Sheng Liu ,Jing Zhao,* ,Decheng Wu ,Yiwang Huang ,Kaiwu Luo

1 School of Data Science,Tongren University,Tongren 554300,China

2 School of Automation,Chongqing University of Posts and Telecommunications,Chongqing 400065,China

Abstract: In this paper,a two-dimensional(2D)DOA estimation algorithm of coherent signals with a separated linear acoustic vector-sensor (AVS) array consisting of two sparse AVS arrays is proposed.Firstly,the partitioned spatial smoothing (PSS) technique is used to construct a block covariance matrix,so as to decorrelate the coherency of signals.Then a signal subspace can be obtained by singular value decomposition(SVD)of the covariance matrix.Using the signal subspace,two extended signal subspaces are constructed to compensate aperture loss caused by PSS.The elevation angles can be estimated by estimation of signal parameter via rotational invariance techniques(ESPRIT) algorithm.At last,the estimated elevation angles can be used to estimate automatically paired azimuth angles.Compared with some other ESPRIT algorithms,the proposed algorithm shows higher estimation accuracy,which can be proved through the simulation results.

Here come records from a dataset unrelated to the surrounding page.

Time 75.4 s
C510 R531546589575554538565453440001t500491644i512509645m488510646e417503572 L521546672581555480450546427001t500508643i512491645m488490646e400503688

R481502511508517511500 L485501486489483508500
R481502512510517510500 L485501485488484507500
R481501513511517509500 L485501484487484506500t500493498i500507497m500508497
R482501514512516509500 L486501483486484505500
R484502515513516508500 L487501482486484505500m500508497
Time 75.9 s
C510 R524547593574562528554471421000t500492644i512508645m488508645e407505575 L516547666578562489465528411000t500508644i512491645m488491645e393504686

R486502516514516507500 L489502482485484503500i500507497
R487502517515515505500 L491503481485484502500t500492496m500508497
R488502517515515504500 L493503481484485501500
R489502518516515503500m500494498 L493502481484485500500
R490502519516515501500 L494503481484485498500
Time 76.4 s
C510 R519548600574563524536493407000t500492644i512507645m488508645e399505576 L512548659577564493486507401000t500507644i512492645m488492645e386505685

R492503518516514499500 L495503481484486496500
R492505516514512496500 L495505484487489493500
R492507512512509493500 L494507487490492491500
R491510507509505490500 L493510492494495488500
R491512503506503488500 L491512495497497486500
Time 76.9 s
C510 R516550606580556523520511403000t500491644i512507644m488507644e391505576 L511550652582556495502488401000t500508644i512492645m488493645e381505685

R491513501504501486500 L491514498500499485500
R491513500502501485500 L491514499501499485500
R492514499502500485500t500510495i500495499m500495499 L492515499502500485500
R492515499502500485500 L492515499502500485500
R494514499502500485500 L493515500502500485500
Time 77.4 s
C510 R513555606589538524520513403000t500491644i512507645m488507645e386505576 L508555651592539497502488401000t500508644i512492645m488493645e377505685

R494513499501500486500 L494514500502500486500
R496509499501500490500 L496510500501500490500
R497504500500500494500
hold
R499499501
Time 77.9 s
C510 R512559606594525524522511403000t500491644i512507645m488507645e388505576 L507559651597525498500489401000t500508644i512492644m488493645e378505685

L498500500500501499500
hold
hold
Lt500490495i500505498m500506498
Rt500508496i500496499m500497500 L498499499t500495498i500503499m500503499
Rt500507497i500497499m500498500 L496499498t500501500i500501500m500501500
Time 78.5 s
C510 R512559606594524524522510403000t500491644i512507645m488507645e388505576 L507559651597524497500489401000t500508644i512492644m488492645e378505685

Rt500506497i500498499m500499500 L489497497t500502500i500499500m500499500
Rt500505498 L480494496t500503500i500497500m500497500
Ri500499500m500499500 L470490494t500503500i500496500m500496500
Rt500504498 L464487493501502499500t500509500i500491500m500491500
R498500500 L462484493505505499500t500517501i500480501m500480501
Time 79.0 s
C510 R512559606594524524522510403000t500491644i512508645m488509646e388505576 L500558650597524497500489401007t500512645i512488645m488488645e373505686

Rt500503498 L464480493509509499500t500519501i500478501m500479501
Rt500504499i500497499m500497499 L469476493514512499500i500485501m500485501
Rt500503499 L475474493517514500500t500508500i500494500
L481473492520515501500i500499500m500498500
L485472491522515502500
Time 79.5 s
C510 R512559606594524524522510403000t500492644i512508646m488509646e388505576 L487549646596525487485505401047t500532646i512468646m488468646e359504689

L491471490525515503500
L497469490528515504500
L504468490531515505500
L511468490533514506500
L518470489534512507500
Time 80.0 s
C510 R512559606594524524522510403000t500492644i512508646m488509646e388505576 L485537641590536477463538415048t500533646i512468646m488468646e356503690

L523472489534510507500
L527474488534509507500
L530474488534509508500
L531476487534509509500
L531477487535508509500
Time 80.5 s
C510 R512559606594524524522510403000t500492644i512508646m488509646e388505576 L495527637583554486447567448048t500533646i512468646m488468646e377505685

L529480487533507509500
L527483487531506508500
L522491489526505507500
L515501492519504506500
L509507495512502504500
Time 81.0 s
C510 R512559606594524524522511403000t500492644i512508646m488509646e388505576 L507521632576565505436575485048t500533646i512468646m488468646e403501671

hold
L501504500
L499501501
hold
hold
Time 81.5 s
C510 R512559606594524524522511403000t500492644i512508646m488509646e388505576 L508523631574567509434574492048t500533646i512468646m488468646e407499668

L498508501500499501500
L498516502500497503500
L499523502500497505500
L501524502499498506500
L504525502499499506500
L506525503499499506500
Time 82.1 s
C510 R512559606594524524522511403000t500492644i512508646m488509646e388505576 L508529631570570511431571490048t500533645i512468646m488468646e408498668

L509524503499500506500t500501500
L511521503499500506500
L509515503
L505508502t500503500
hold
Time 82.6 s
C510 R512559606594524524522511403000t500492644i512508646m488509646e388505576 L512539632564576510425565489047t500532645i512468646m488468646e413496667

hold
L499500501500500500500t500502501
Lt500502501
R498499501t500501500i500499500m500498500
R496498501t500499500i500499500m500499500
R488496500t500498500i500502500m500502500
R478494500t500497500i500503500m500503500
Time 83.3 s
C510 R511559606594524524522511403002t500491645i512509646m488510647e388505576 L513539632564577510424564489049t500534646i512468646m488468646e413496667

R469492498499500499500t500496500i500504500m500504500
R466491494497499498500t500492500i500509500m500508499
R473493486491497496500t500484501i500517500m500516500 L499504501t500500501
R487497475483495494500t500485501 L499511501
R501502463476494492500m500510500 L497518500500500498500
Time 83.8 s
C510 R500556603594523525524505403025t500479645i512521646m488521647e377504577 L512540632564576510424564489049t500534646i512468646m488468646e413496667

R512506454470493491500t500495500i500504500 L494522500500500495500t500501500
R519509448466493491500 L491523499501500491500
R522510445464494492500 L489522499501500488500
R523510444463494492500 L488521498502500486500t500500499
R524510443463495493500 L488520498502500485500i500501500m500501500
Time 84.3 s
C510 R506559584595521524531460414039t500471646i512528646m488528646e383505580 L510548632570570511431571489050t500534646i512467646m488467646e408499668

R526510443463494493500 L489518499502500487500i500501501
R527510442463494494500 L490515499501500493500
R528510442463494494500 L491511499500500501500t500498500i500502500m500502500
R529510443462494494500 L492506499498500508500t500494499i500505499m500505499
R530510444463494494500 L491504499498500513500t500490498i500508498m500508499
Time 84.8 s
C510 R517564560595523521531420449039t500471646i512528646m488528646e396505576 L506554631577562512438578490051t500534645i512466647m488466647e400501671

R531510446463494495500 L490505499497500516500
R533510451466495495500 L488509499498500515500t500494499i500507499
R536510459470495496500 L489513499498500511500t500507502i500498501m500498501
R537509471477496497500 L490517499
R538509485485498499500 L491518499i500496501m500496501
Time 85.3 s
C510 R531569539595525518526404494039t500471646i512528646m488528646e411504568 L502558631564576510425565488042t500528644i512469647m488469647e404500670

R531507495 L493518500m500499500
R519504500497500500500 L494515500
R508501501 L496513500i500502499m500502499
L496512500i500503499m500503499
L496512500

Keywords: acoustic vector-sensor;coherent signals;extended signal subspace;sparse array

I.INTRODUCTION

Acoustic vector-sensor(AVS)array has important applications in the location of acoustic signals.Being different from the acoustic scalar sensor,the AVS has four components,and therefore can obtain more acoustic field information.Direction of arrival(DOA)of signal is one of the main functions for acoustic vector-sensor (AVS) array.Since the received model [1] of AVS was introduced for DOA estimation,many DOA estimation algorithms have been proposed.Based on the principle of multiple signal classification (MUSIC) [2],many various MUSIC-based algorithms with AVS array have been proposed,such as self-initiating MUSIC [3],successive MUSIC [4],augmented subspace MUSIC [5],root-MUSIC algorithm [6] and so on.Estimation of signal parameter via rotational invariance technique(ESPRIT)[7]is another subspace algorithm with lower complexity than MUSIC algorithm,which has derived many modified ESPRIT algorithms[8-10]based on AVS array.Propagator method(PM)[11]is a computationally efficient algorithm,which has lower complexity than MUSIC algorithm and ESPRIT algorithm.In[12],a DOA estimation algorithm with AVS has been proposed by extending the original PM algorithm.In addition,some other kinds of DOA estimation algorithms including parallel factor(PARAFAC)algorithm[13,14]and sparse representation algorithm[15]based on AVS array also have been proposed in recent years.With the widespread attention of some sparse arrays [16-19],the sparse concept also has been used for vectorsensor arrays.Some improved DOA estimation algorithms based on nested vector-sensor array [10,20]and co-prime vector-sensor array[21]have been proposed.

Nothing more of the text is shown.